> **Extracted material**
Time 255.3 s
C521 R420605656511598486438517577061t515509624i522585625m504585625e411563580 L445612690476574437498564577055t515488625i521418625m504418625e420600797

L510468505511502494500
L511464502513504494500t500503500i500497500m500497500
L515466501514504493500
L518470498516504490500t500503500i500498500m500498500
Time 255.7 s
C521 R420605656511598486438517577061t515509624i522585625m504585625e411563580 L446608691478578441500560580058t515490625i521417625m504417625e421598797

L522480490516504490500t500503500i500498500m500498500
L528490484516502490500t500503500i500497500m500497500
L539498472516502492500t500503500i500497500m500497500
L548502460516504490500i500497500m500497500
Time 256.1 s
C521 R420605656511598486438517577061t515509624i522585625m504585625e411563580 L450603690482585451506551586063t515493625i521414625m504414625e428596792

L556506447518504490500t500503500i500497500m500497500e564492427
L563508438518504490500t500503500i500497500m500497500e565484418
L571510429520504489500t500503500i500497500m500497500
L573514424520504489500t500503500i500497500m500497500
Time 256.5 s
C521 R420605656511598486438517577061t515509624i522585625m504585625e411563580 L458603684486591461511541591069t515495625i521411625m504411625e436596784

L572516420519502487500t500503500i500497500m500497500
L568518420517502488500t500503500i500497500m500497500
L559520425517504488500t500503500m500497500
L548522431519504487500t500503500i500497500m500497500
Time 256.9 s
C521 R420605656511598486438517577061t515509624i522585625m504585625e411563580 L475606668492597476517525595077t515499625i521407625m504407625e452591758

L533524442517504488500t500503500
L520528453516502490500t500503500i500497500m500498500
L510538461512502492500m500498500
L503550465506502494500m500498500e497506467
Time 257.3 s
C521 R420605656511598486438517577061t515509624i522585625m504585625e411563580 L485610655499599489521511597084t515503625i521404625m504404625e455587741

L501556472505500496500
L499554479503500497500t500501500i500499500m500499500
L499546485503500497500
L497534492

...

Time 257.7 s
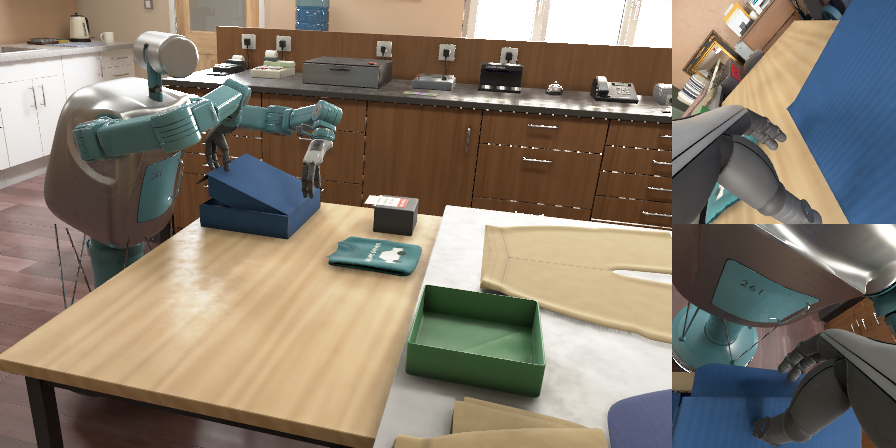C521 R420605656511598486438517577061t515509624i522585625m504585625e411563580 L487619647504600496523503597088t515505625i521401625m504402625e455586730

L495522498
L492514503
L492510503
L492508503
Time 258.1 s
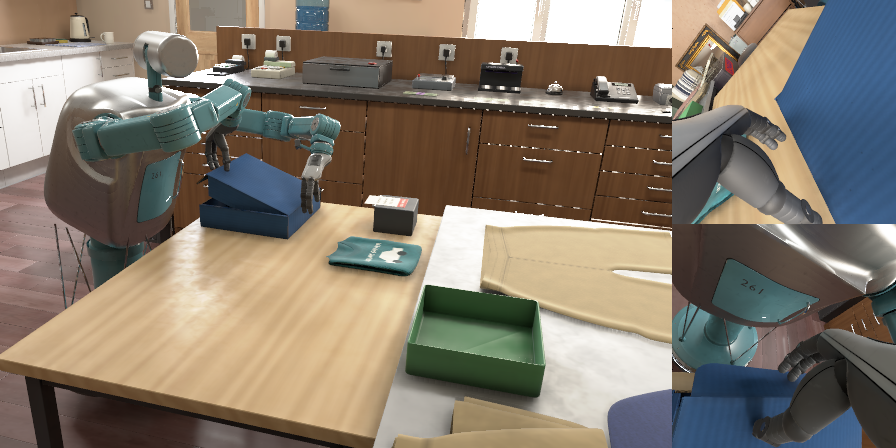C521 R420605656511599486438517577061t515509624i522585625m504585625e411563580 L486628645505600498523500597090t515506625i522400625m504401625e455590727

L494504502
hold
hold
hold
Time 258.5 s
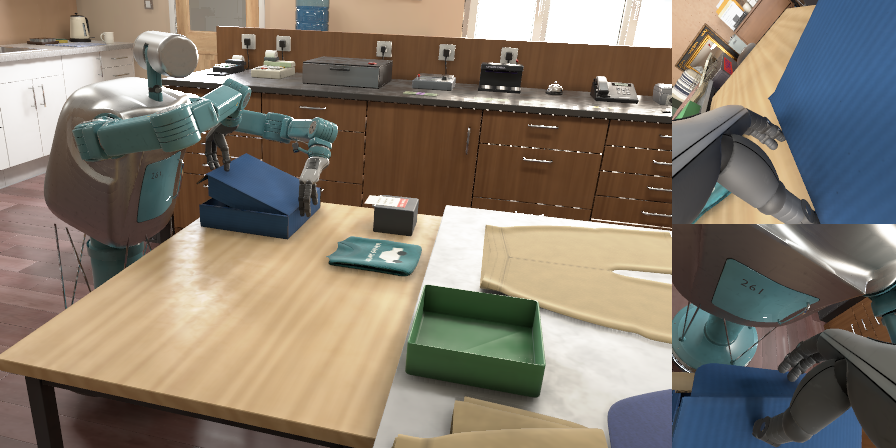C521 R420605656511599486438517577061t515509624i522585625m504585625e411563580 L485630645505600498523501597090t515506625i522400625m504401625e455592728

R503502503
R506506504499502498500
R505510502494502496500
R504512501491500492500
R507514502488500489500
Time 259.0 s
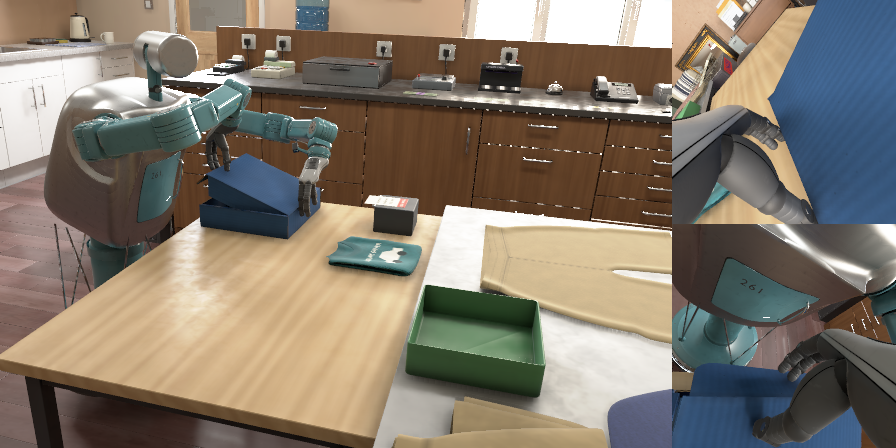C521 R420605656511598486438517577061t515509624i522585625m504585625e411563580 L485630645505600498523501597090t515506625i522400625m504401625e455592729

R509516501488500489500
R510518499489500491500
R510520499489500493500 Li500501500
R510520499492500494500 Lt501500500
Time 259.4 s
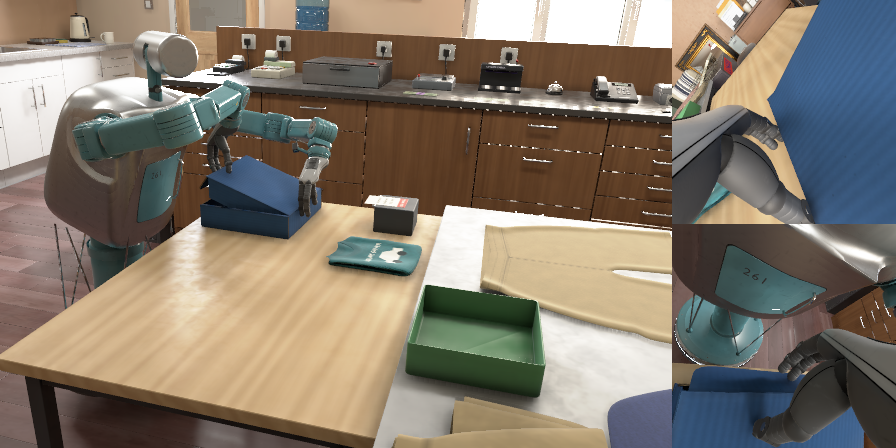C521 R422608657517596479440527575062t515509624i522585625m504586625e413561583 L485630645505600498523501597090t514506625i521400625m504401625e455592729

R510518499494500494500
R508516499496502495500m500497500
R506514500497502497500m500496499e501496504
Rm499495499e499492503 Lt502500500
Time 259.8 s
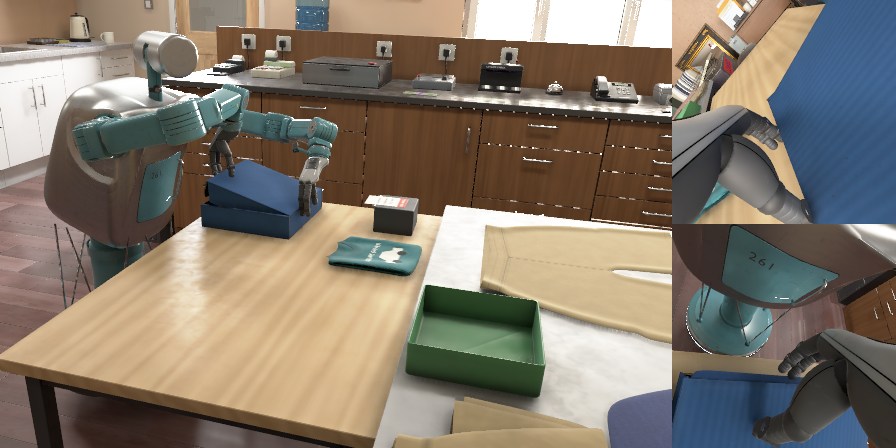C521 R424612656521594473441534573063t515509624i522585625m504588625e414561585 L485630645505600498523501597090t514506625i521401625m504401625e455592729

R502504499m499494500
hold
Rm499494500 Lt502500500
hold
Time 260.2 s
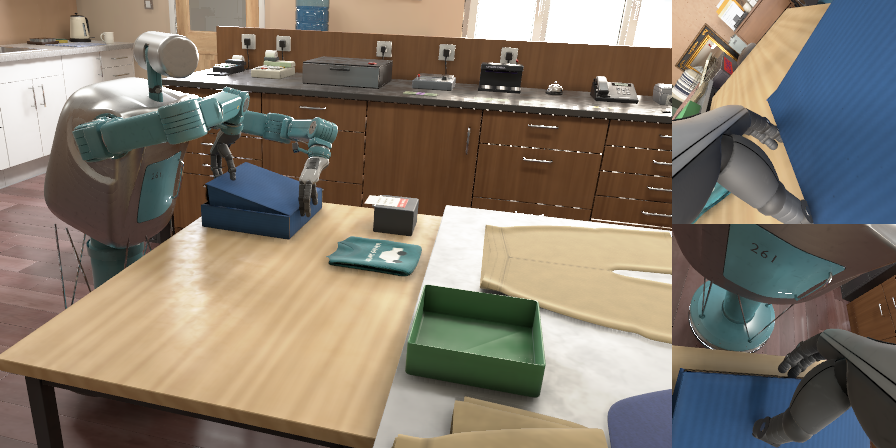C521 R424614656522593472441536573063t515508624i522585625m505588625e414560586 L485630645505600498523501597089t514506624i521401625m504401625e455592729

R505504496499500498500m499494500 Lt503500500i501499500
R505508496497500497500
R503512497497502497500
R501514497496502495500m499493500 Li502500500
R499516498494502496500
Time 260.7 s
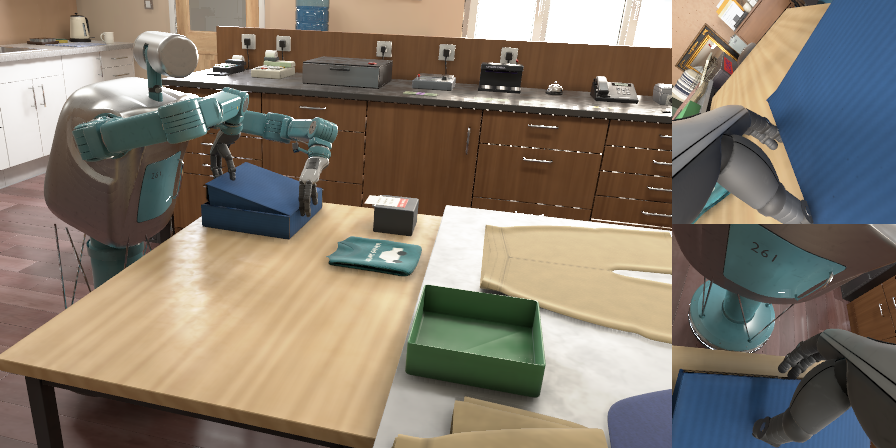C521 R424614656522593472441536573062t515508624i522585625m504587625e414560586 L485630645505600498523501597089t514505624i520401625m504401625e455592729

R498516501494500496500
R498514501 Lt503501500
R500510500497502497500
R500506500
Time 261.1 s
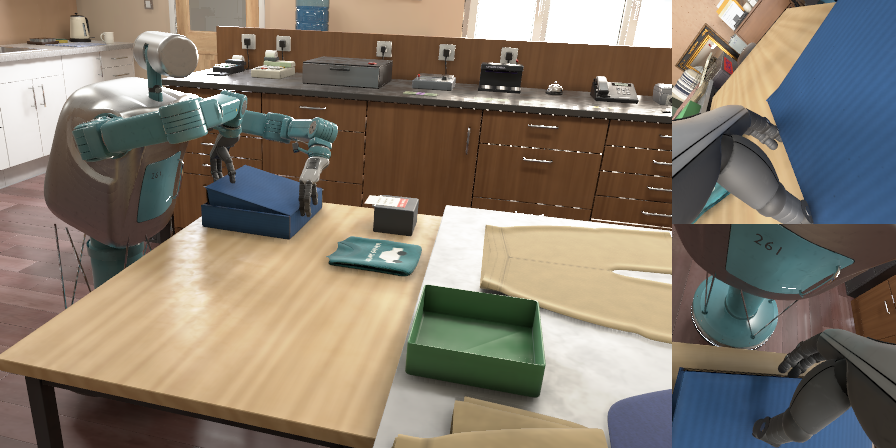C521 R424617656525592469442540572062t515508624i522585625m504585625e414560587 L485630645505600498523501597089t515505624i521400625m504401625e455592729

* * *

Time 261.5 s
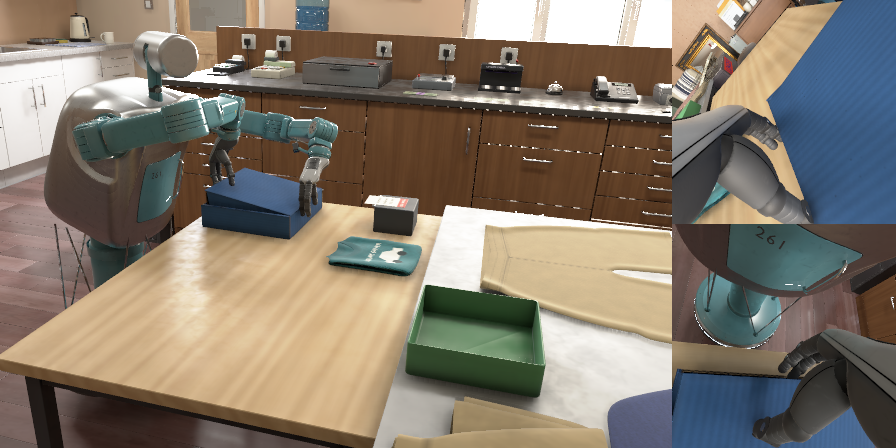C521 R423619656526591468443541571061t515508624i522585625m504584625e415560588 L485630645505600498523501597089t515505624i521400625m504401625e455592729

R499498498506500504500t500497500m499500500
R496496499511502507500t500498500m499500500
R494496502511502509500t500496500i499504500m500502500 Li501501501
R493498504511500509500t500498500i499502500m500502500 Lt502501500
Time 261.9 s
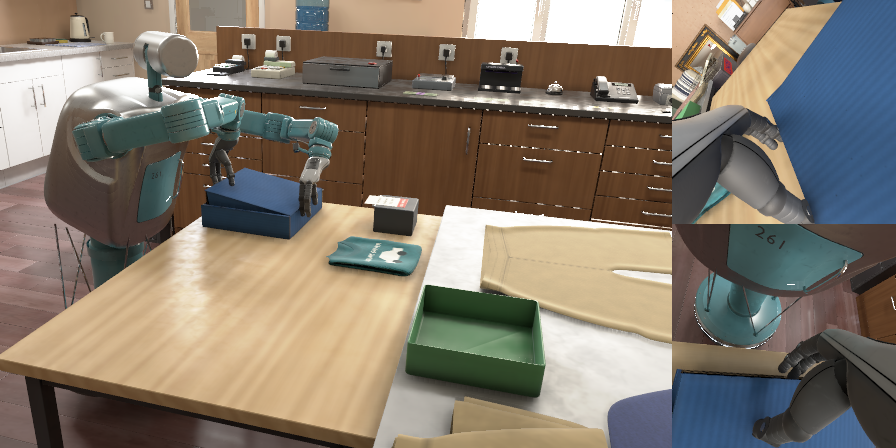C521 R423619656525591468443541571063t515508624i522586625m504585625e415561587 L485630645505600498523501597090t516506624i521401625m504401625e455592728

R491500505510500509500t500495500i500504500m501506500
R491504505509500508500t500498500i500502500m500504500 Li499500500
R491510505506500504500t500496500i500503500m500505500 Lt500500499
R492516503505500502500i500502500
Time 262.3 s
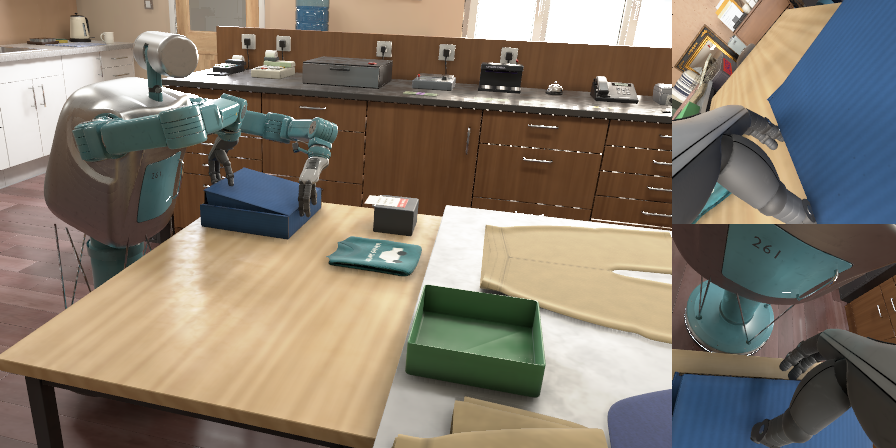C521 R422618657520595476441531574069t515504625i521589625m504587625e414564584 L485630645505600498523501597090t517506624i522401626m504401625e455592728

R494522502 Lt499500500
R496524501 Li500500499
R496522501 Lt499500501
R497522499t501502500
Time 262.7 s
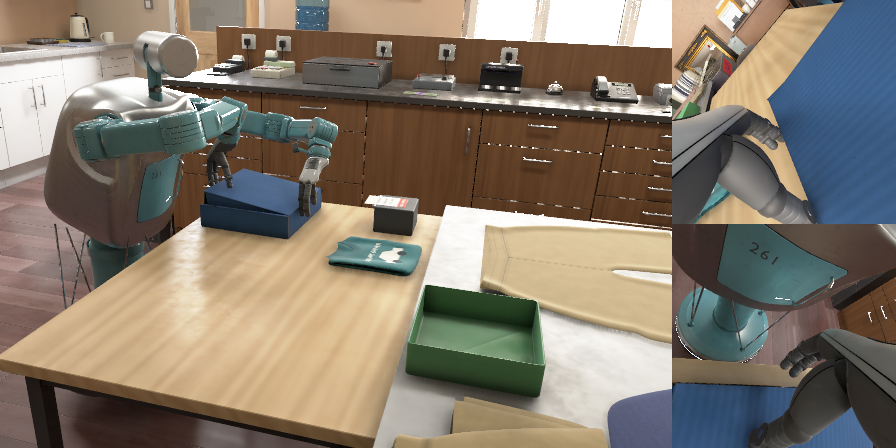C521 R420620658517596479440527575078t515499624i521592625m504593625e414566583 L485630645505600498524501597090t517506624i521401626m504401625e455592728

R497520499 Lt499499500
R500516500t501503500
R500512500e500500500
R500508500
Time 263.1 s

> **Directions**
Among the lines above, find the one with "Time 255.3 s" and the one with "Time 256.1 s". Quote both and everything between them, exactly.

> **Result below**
Time 255.3 s
C521 R420605656511598486438517577061t515509624i522585625m504585625e411563580 L445612690476574437498564577055t515488625i521418625m504418625e420600797

L510468505511502494500
L511464502513504494500t500503500i500497500m500497500
L515466501514504493500
L518470498516504490500t500503500i500498500m500498500
Time 255.7 s
C521 R420605656511598486438517577061t515509624i522585625m504585625e411563580 L446608691478578441500560580058t515490625i521417625m504417625e421598797

L522480490516504490500t500503500i500498500m500498500
L528490484516502490500t500503500i500497500m500497500
L539498472516502492500t500503500i500497500m500497500
L548502460516504490500i500497500m500497500
Time 256.1 s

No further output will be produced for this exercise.